E.g.- Bhil, Munda, Santhals etc. Bose argues that the absorption of tribes
by the wider society was connected to a material advantage to both. The
material base of a tribal community because of a sudden population
expansion led to a precarious situation in which the tribes sought
economic security by aligning themselves with the wider society. This was
granted by the wider society on the condition that the tribes took the
lowest position within it. Bose was criticized for dwelling too much on the
symbiotic relation between the two and not on the asymmetrical and
exploitative character.
In conclusion, Beteille is of the opinion that the historical approach should
be more favoured than the evolutionary approach in terms of defining and
identifying tribes as in the Indian case, where tribe and civilization has coexisted, tribes have stood more or less outside the Hindu civilization and
they were all not at the same stage of evolution.

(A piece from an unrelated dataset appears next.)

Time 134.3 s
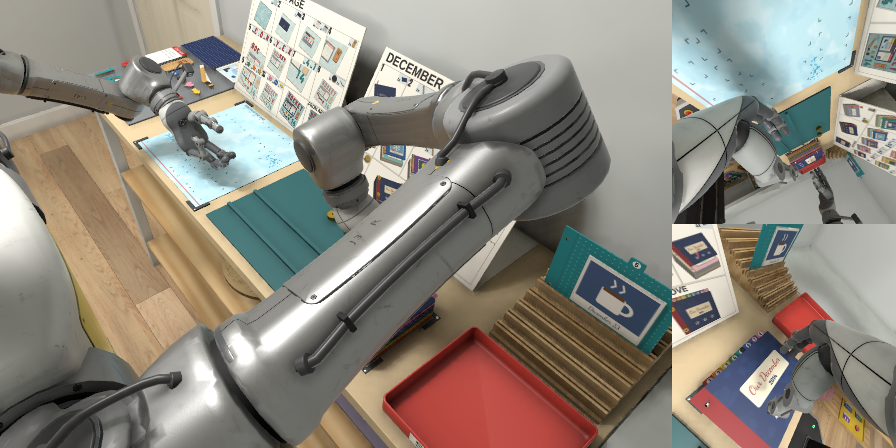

The process of designating or scheduling tribes in India began with the
British rule, especially with the 1931 census. There was a political
controversy regarding the same by British officials on one side arguing for
a need to mark the aboriginals from the rest of Indian society because of
their unique and distinct identity, and Indian nationalists arguing that the
aboriginals were very much a part of Hindu society. The Indian
Constitution finally accommodated both view-points recognizing tribes as
distinct from castes, but treating them as Hindus all the same. Thus, the
state lists and labels the tribes adopting several measures for its benefit,
and the tribes have in turn acquired new interest in being listed and
labelled. The Constitutional provisions have given to the tribal identity a
kind of definiteness with a legal sanction in its maintenance it lacked in
the past, leading to a substantial increase in tribal population in the recent
years. This assertion of tribal identity in the political domain can be
described as a process of retribalization.